Wären die Stimmzettel um Mitternacht eingefroren worden, wären selbst viele persönliche Stimmen nicht gezählt worden. Und die nach dem Wahltag ausgezählten Stimmzettel kamen nicht einheitlich einer Partei zugute.

Im 1. Kongressdistrikt von Minnesota zum Beispiel kamen sie dem republikanischen Kandidaten Jim Hagedorn zugute, der kurz nach Mitternacht mit weniger als 100 Stimmen Vorsprung lag, am Ende aber mit rund 1.300 Stimmen gewann. Im 21. Kongressdistrikt Kaliforniens kamen sie dem Kandidaten der Demokraten, T.J. Cox, zugute, der in der Wahlnacht zu verlieren schien, am Ende aber mit etwa 850 Stimmen gewann.

Wenn wir über verspätete Ergebnisse sprechen, fällt es leicht, an ein Alptraumszenario wie die Präsidentschaftswahlen 2000 in Florida zu denken: ein Rennen, das nahe genug ist, um eine Neuauszählung auszulösen, in einem Zustand des Kippens, mit klaren Unregelmäßigkeiten bei den Stimmzetteln, die nicht leicht zu beheben sind und letztlich nicht von der Auszählung, sondern von den Gerichten entschieden werden.

Meistens sind die Umstände jedoch viel schmerzloser, und die Ergebnisse werden ohne ernsthafte Fragen nach ihrer Legitimität abgeschlossen.

Nur wenige werden sich wahrscheinlich daran erinnern, dass es 2008 zwei Wochen dauerte, bis John McCain in Missouri angerufen wurde, weil die Wahl nicht vom Ausgang abhing. Als der Staat schließlich am 19. November mit einer Marge von etwa 0,1% aufgerufen wurde, berichtete die New York Times lediglich: “Das Büro des Außenministers von Missouri hatte darauf gewartet, dass einige Gerichtsbarkeiten Tausende von provisorischen Stimmzetteln prüfen und deren Gesamtzahlen beglaubigen und versenden”.

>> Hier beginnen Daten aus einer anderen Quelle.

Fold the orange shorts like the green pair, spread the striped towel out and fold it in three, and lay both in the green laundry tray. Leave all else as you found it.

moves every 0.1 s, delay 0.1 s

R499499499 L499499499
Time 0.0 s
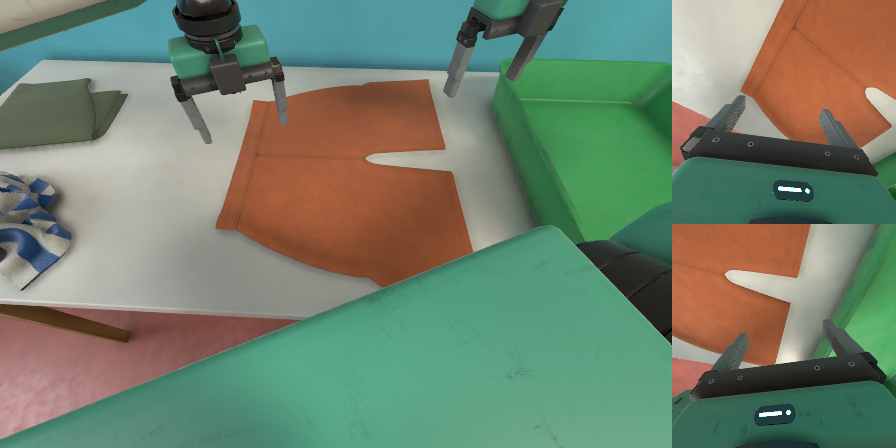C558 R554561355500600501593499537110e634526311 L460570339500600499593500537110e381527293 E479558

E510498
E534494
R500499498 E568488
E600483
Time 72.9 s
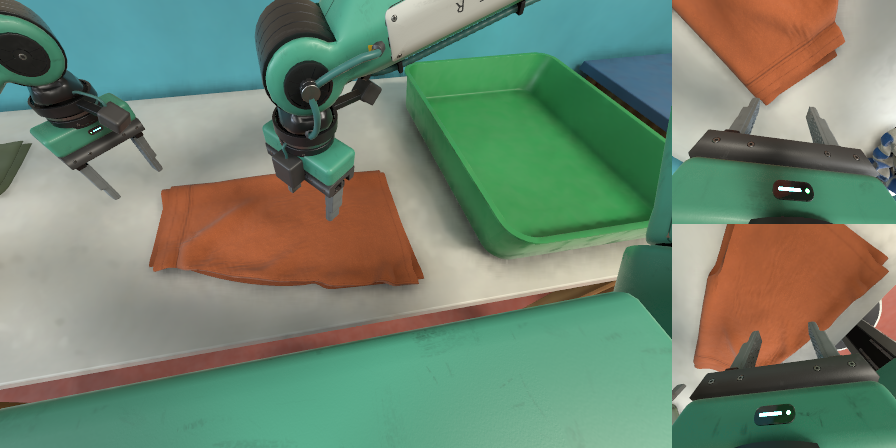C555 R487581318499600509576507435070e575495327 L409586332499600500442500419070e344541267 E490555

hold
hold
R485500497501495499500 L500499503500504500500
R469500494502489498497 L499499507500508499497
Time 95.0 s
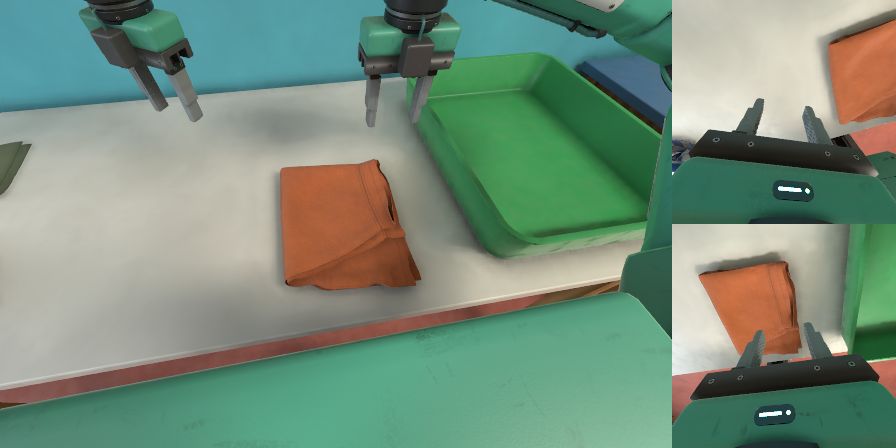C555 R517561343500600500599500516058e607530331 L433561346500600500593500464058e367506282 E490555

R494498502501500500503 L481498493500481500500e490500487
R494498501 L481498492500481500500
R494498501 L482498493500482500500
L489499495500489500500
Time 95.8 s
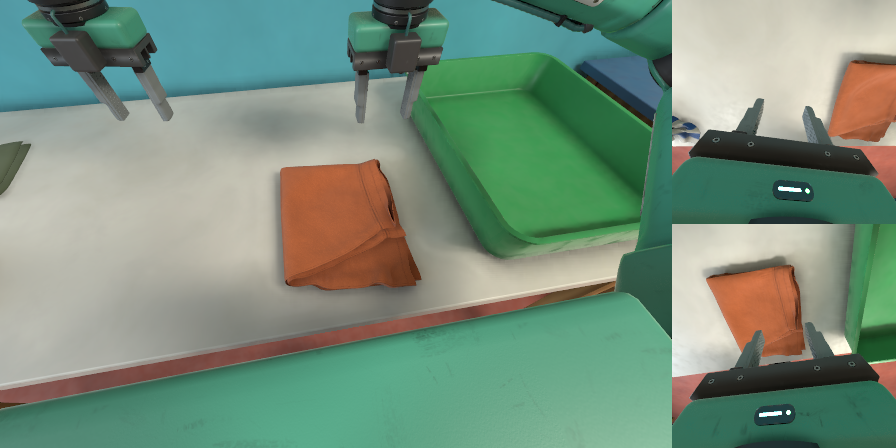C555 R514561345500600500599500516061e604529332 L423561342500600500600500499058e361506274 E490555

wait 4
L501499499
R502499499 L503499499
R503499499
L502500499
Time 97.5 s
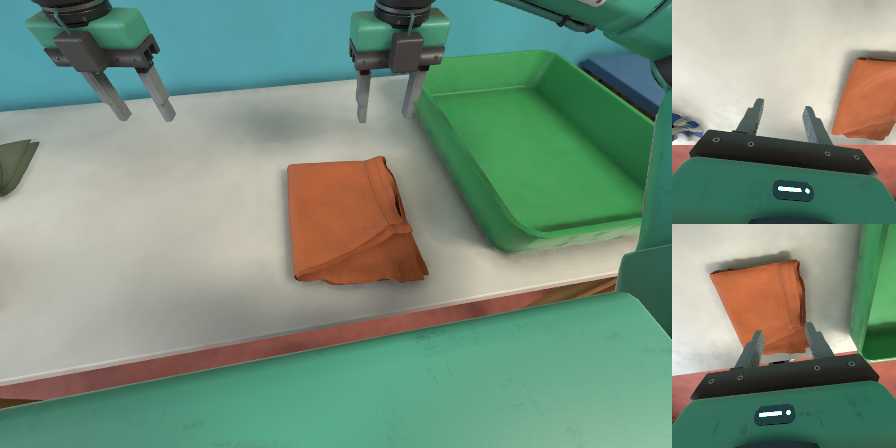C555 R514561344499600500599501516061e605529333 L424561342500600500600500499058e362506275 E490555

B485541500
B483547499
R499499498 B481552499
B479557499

Im Jahr 2012 dauerte es vier Tage, um Florida für Präsident Barack Obama anzurufen – und auch diesmal war es nicht besonders denkwürdig, denn er hatte die Wiederwahl bereits ohne den Staat gewonnen. Es gab zwar viele Vorwürfe darüber, wie lange die Auszählung dauerte, aber die Ergebnisse selbst wurden nicht bestritten.

Vier Jahre später zählte Michigan nach der Wahl vom 8. November mehr als zwei Wochen lang die Stimmzettel, bevor Trump einen seiner am meisten geschätzten Siege errang.

“Der Great State of Michigan wurde soeben als Trumpfsieger zertifiziert”, twitterte er danach, “und bescherte all unseren MAKE AMERICA GREAT GAIN-Anhängern einen weiteren Sieg – 306!